For years, immigrant rights organizations, activists, and politicians alike have warned of the critical health and humane conditions to which people detained by the Immigration and Customs Enforcement (ICE) agency are subjected in the country.

How are these centers supposed to deal with a pandemic that cannot be contained even on the streets?

With nearly 181,000 confirmed cases and 3,580, the United States is now the epicenter of the world's Coronavirus crisis, and since ICE announced the first confirmed case of a person in a detention center, calls for the release of detainees have only escalated.

“This is what public health experts have assured us would happen: People in detention centers are sitting ducks for the spread of this virus," Andrea Flores, deputy director of policy at the ACLU, said in a statement. "The same experts have also predicted that once outbreaks in detention centers begin, they will spread rapidly."

Especially in a detainee population of 38,000 in more than 130 prisons and detention centers across the country.

Since the outbreak of the epidemic in the country became known, both the ACLU and other organizations have sent letters and introduced lawsuits to demand "strategies" from the government and federal agencies to prevent and mitigate the crisis within their facilities.

"People in detention are very vulnerable to outbreaks of contagious illnesses," they wrote. "They are housed in close quarters and are often in poor health.
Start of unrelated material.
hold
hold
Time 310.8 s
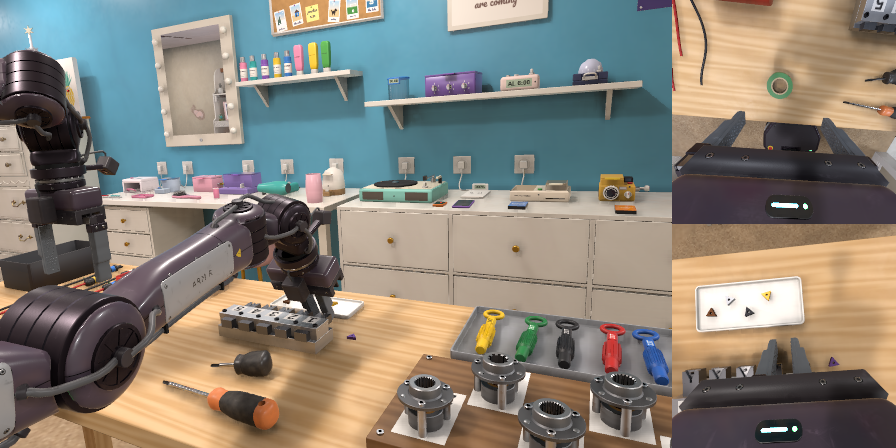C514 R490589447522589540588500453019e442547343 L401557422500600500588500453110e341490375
Without the active engagement of the detention center's administration, they have little ability to inform themselves about preventive measures, or to take such measures if they do manage to learn of them.”
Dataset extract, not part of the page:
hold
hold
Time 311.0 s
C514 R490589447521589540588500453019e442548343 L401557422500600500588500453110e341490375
ICE officials responded to the organizations' concerns by assuring that the agency has the support of the Health Services Corps and isolation facilities, according to the Washington Post, adding that they "have received guidelines on the use of protective equipment.”

A prompt judicial response

However, with the rapid escalation of the crisis, activists and organizations have reinforced their calls, this time for the release of detainees at risk.

Despite the refusal of another district judge in Washington, Judge James E. Boasberg decided to press the agency on Monday, and although he did not go so far as to order the immediate release of some 1,350 migrant family members held in three centers in Pennsylvania and Texas, he did order immigration authorities "to report on their efforts to release families in custody by next week," the Post reported.

“I will order that in a week [April 6], the government has got to come back to me and give me answers about the capacity of these centers, videotapes of living conditions and steps taken toward release,” Boasberg said after a 45-minute hearing.

“Circumstances are changing rapidly, and if there are cases in these centers or there are other problems that are not compliant, I will revisit” the petitioners' emergency release request, the judge added.

Similarly, on Saturday, Los Angeles District Judge Dolly M. Gee issued an emergency order requiring federal agencies that operate detention facilities for migrant children to "report their efforts to release children in custody by April 6," and then proceeded to extend the order to cover their parents.

In Pennsylvania, District Judge John E. Jones III similarly ordered ICE to release 13 at-risk immigrants.

“It would be heartless and inhumane not to recognize [the] petitioner’s plight,” the judge wrote in response to the ACLU's lawsuit. “Should we fail to [order their release] … we will be party to an unconscionable and possibly barbaric result.”